Aquella noche, mientras preparaba un disolvente para el cerumen del Zebedeo, mi amigo —una vez analizado y hervido el cargamento de agua— fue a situarse frente a los paneles de control del módulo, cayendo en un férreo mutismo. Yo le había puesto en antecedentes de mi breve conversación con Juan y ambos, naturalmente, coincidimos en la necesidad de hallar una sólida y urgente solución que pusiera fin a las habladurías propaladas por el benjamín de la familia Marcos. No era fácil. Pero Eliseo, tras una larga reflexión, encontraría remedio a mi comprometida situación.
Por fortuna, la «farmacia» de la nave era excelente. Tras un repaso al banco de datos de «Santa Claus», me decidí por una composición a base de óleum o aceite de terebinto[63], en una proporción de 1,5 por cada 10 centímetros cúbicos, y una serie de complementos «no irritantes», como el clorbutol (500 mg), la benzocaína (300 mg) y el benzofenol (también a razón de 100 mg por cada 10 cc). Un volumen de diez centímetros cúbicos sería suficiente para dos o tres dosis diarias, a inyectar en los oídos del Zebedeo durante un par de jornadas. Con ello se lograría un paulatino reblandecimiento de la masa cérea que —todavía no sabía cómo— me permitiría la extracción de los dolorosos tapones.

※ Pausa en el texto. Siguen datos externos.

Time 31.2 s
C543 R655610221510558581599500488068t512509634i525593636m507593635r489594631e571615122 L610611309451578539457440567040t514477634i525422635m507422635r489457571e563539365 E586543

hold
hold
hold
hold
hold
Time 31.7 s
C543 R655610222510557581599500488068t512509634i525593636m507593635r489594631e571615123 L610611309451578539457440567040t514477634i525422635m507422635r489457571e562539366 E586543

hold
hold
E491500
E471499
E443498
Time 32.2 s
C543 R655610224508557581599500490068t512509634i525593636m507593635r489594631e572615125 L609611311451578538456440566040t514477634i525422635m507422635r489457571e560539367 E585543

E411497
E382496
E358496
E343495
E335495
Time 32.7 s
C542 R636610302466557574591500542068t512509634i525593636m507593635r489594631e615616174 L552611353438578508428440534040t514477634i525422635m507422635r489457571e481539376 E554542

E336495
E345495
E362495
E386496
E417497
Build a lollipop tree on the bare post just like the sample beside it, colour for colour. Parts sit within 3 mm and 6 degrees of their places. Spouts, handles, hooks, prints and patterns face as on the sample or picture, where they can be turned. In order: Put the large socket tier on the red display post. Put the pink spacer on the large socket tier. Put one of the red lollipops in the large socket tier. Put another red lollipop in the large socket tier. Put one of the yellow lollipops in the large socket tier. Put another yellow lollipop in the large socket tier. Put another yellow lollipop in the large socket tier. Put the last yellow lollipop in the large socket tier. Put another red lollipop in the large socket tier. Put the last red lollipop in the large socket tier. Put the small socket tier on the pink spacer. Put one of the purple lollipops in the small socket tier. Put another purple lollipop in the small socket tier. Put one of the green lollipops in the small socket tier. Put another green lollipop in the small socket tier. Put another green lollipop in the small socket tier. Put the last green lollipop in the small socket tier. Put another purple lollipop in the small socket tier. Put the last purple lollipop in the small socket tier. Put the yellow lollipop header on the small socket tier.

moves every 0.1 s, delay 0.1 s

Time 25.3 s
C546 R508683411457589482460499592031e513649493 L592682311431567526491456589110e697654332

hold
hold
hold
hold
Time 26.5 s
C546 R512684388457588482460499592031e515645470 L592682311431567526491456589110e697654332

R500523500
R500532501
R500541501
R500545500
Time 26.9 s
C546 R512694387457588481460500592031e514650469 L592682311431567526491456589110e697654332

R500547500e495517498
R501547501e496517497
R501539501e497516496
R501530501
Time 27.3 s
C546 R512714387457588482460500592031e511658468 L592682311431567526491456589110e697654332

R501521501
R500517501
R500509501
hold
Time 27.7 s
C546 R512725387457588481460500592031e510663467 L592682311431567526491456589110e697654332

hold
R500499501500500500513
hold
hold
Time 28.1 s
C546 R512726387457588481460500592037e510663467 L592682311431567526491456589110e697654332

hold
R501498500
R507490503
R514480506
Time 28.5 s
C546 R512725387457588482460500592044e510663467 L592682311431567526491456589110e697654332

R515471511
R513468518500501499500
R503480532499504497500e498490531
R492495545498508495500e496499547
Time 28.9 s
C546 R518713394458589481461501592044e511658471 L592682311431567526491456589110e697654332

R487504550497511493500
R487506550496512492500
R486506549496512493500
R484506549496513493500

Dispuesta la pócima en una ampolleta de barro, me entregué a la revisión del programa del jueves. A partir de la llegada de los once a Saidan, los acontecimientos podían precipitarse en cualquier momento. Nuestro principal objetivo en el lago consistía en intentar «observar» las pretendidas apariciones de Jesús. En este sentido, los evangelios de los cristianos no son muy explícitos. Como ya comenté, sólo el texto de Juan hace una difusa alusión a la presencia del Maestro a orillas del yam, sin especificar ni el día ni el lugar exactos. «A orillas del mar de Tiberíades» —como reza parte del versículo 1 del capítulo 21— no suponía una gran ayuda. «A orillas del mar» podía querer decir frente a las costas de Nahum, de Saidan o de cualquier otro punto del gran arco que forma el litoral norte, con sus casi 14 kilómetros, contando desde Migdal a Saidan. La única forma de «estar presente» en dicho suceso obligaba a permanecer junto a los discípulos, sin perderlos de vista ni un minuto. En cuanto a la segunda posible aparición en la Galilea —apuntada por el evangelio de Mateo (28, 16-20)—, tampoco era un derroche de información. ¿A qué monte se refería el evangelista? El citado litoral está sembrado de colinas… Según lo que llevaba visto y oído, las palabras de Mateo no eran muy acertadas. «Por su parte —dice el escritor sagrado en los referidos versículos—, los once discípulos marcharon a Galilea (hasta aquí, correcto), al monte que Jesús les había indicado…». (El Hijo del Hombre no les señaló monte alguno durante sus apariciones en Jerusalén. Tan sólo que marcharan a la Galilea, donde volverían a verle).
Por último, el bueno de Saulo o Pablo, en su primera carta a los Corintios (15, 5-8), hace una afirmación —no contenida en los evangelios— que tampoco supimos cómo interpretar: «… después se apareció a más de quinientos hermanos a la vez…». ¿Dónde y cuándo se registró dicha aparición multitudinaria? Las cosas, como veremos, resultarían mucho más complejas, apasionantes… y distintas. Pero sigamos por orden.
Al fin, Eliseo, saliendo de su mutismo, se volvió hacia mí y, con una maliciosa sonrisa, preguntó:
—¿Qué tal se te dan los juegos de manos?
Y astuto y eficiente pasó a detallarme su idea. Una idea que podía sacarme del atolladero al que las circunstancias y Juan Marcos me habían arrastrado.